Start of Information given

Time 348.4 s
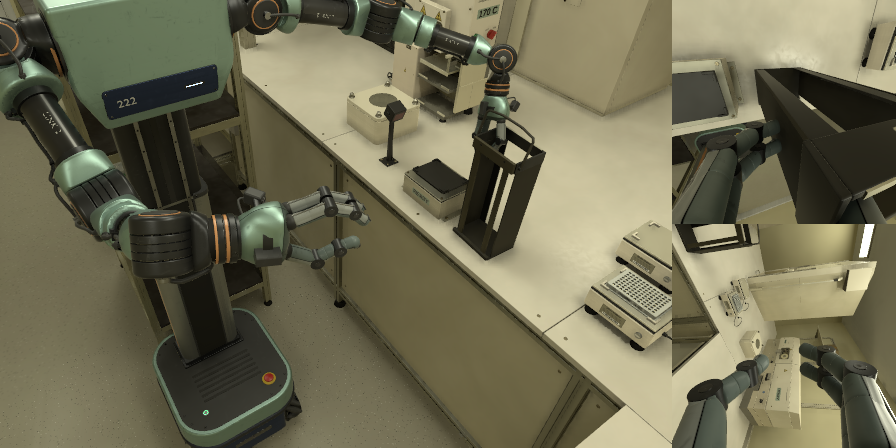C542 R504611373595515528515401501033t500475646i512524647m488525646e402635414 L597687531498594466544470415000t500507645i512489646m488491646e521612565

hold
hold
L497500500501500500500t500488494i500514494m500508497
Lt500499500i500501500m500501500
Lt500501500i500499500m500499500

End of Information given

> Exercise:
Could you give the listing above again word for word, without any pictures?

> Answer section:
Time 348.4 s
C542 R504611373595515528515401501033t500475646i512524647m488525646e402635414 L597687531498594466544470415000t500507645i512489646m488491646e521612565

hold
hold
L497500500501500500500t500488494i500514494m500508497
Lt500499500i500501500m500501500
Lt500501500i500499500m500499500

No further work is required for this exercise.